8. Show HN: Mines.fyi – all the mines in the US in a leaflet visualization
Total comment counts : 4
Summary
error
Overall Comments Summary
- Main point: This discussion critiques a mine dataset for incompleteness, noting the Waste Isolation Pilot Plant is missing and highlighting MSHA regulation and the weekly, pipe-delimited MSHA mine data retrieval system as a source.
- Concern: The main worry is that omitting key mines like WIPP could misrepresent the mine landscape and understate asbestos hazard risks.
- Perspectives: Some participants appreciate the focus on MSHA-regulated mines and express relief it excludes the initially feared mines, while others worry about asbestos hazards and emphasize the reliability of the MSHA data.
- Overall sentiment: Mixed
9. Blue light filters don’t work – controlling total luminance is a better bet
Total comment counts : 24
Summary
error
Overall Comments Summary
- Main point: The thread debates whether blue-light filtering and warmer lighting (Night Shift, amber glasses, color-temperature adjustments) meaningfully reduce eye strain and improve sleep, or whether these effects are negligible or largely placebo.
- Concern: A major worry is that claims about blue-light filters may mislead people or promote ineffective “science” while ignoring individual differences and broader sleep hygiene.
- Perspectives: Views range from strong personal experience of benefits to skepticism about the science and emphasis on experimentation and personal variation.

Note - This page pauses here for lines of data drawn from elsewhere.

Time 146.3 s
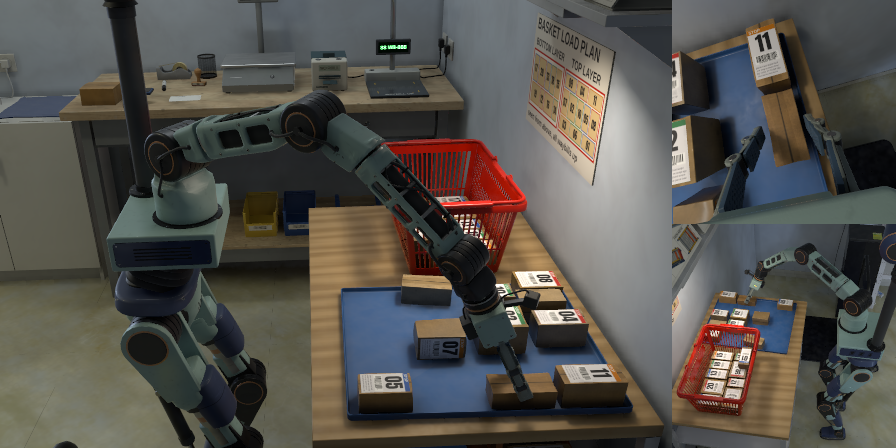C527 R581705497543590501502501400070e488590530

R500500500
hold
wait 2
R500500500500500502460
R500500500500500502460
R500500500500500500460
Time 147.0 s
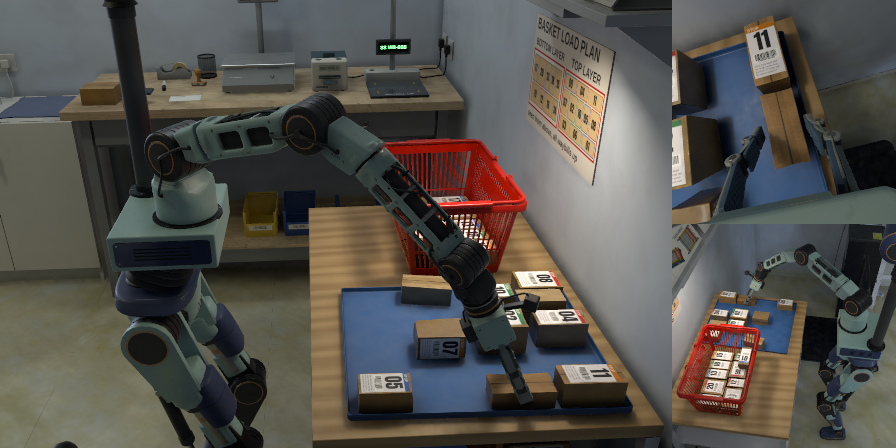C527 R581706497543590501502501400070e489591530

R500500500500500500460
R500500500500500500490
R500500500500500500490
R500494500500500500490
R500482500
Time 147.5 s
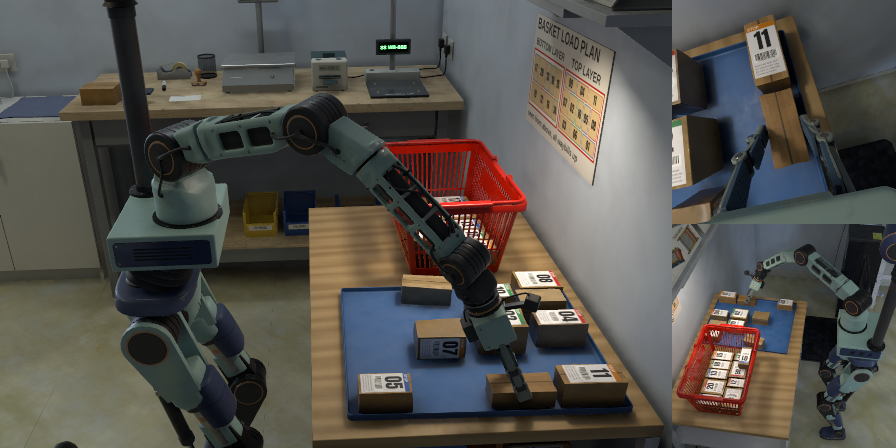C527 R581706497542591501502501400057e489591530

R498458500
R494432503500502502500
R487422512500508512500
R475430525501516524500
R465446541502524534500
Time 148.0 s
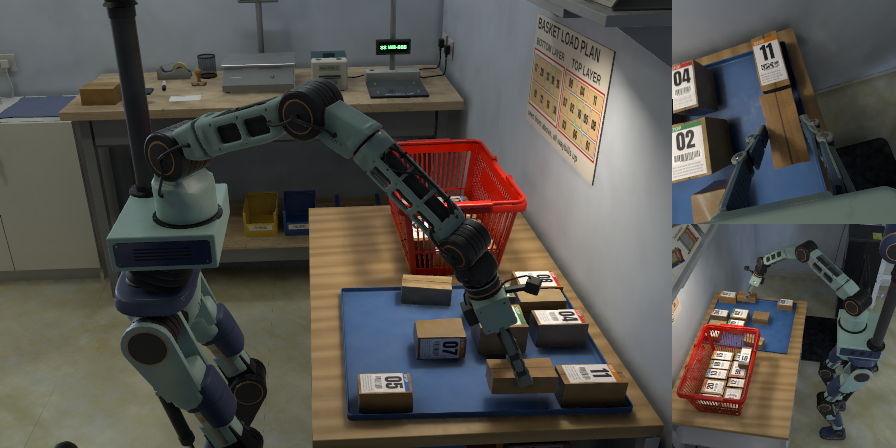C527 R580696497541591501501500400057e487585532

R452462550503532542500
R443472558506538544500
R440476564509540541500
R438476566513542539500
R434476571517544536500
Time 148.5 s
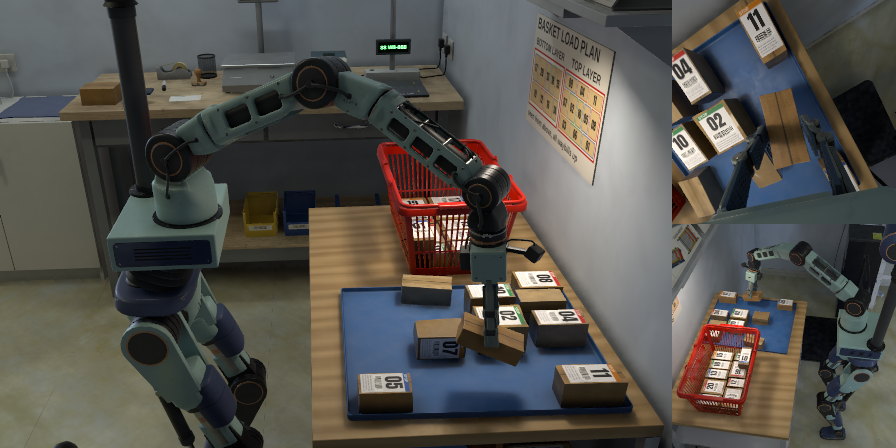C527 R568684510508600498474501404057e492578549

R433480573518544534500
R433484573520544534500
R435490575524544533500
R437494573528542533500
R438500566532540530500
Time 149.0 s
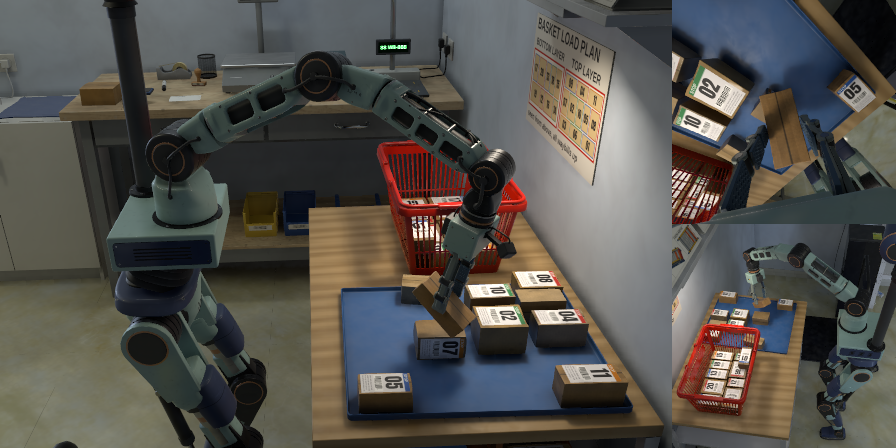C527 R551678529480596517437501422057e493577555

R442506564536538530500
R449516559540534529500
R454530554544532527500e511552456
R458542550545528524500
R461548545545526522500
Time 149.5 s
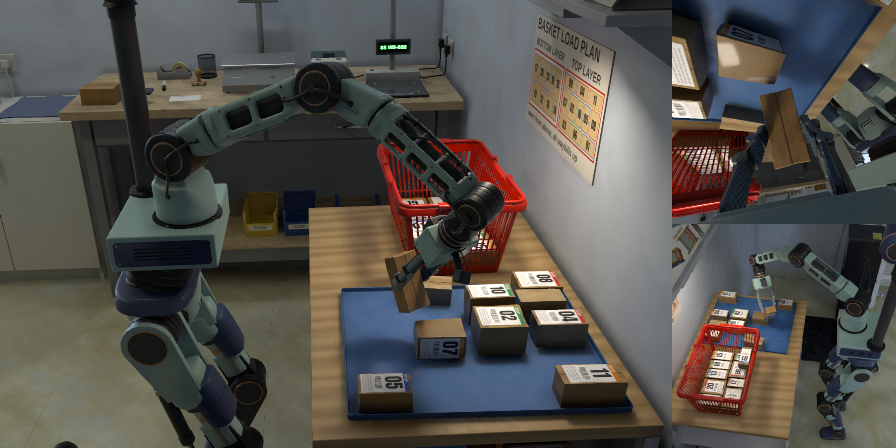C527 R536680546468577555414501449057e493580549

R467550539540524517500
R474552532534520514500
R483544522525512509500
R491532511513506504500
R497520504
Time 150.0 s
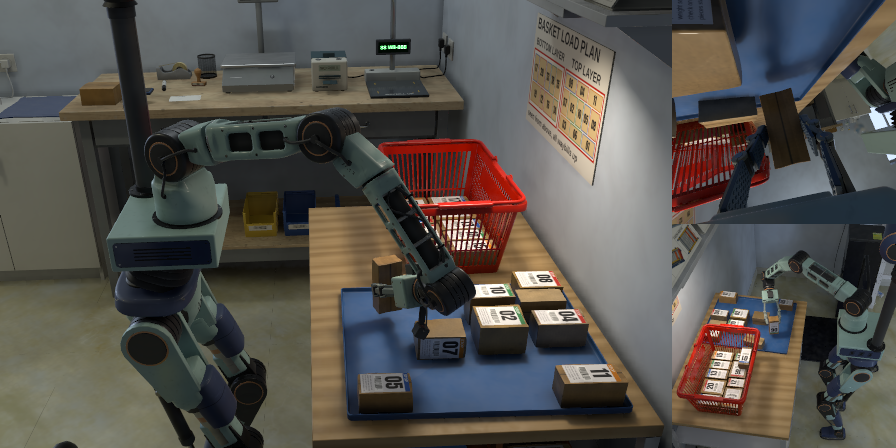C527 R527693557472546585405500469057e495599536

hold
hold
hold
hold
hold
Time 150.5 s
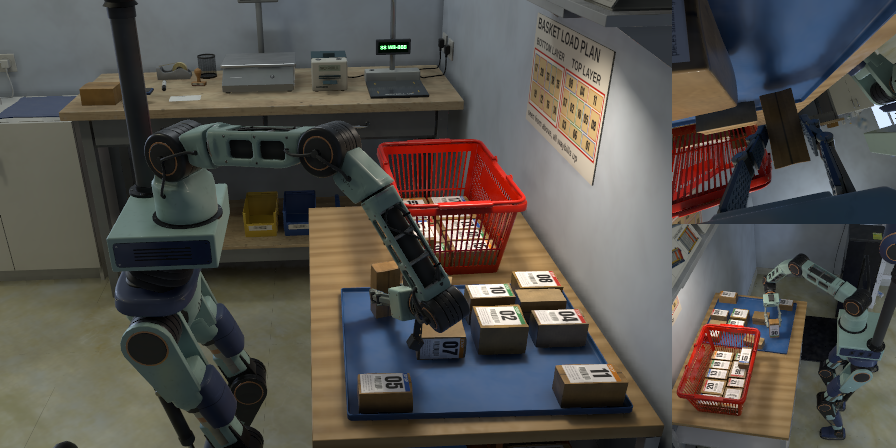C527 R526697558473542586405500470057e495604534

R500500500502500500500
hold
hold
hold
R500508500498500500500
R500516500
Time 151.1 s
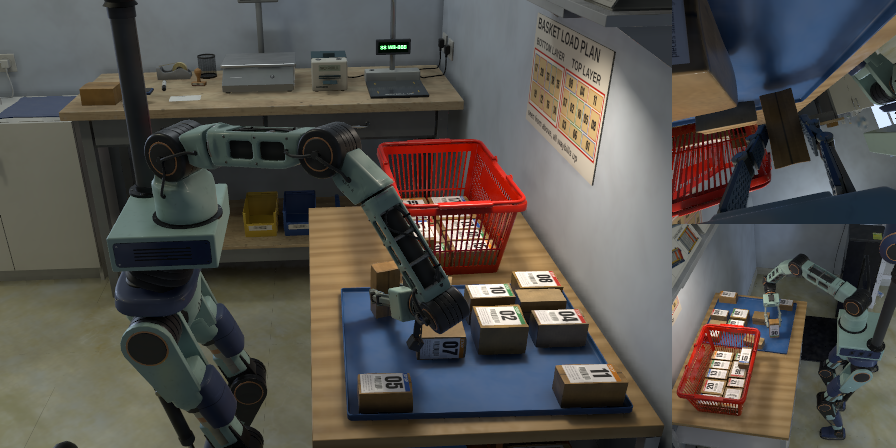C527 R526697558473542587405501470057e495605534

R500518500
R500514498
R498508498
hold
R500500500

- Overall sentiment: Mixed
10. Making frontier cybersecurity capabilities available to defenders
Total comment counts : 14
Summary
Claude Code Security, a new capability in Claude Code (web), is in limited research preview for Enterprise/Team users and expedited access for open-source maintainers. It scans codebases for security vulnerabilities, reasons about code like a human researcher, and suggests patches for human review. It uses multi-stage verification to minimize false positives, assigns severity and confidence ratings, and requires human approval before fixes. Built on Claude’s cybersecurity work (including Frontier Red Team and Opus 4.6, which found 500+ vulnerabilities), it aims to empower defenders against AI-enabled attacks and invites collaboration.
Overall Comments Summary
- Main point: The discussion centers on how AI/LLM-powered vulnerability discovery and security tooling are reshaping audits and the job market, with some predicting disruption but others expecting humans to specialize and leverage AI as tools.
- Concern: The main worry is job displacement for auditors and security professionals, overhyped AI claims without transparent metrics, and the risk of large firms dominating while smaller specialists struggle.
- Perspectives: Perspectives range from doom-like predictions of widespread replacement to optimism that AI will augment human security engineers and create specialized roles, tempered by skepticism about AI’s ability to “think outside the box,” the need for transparency and testability, and mixed experiences with current tools.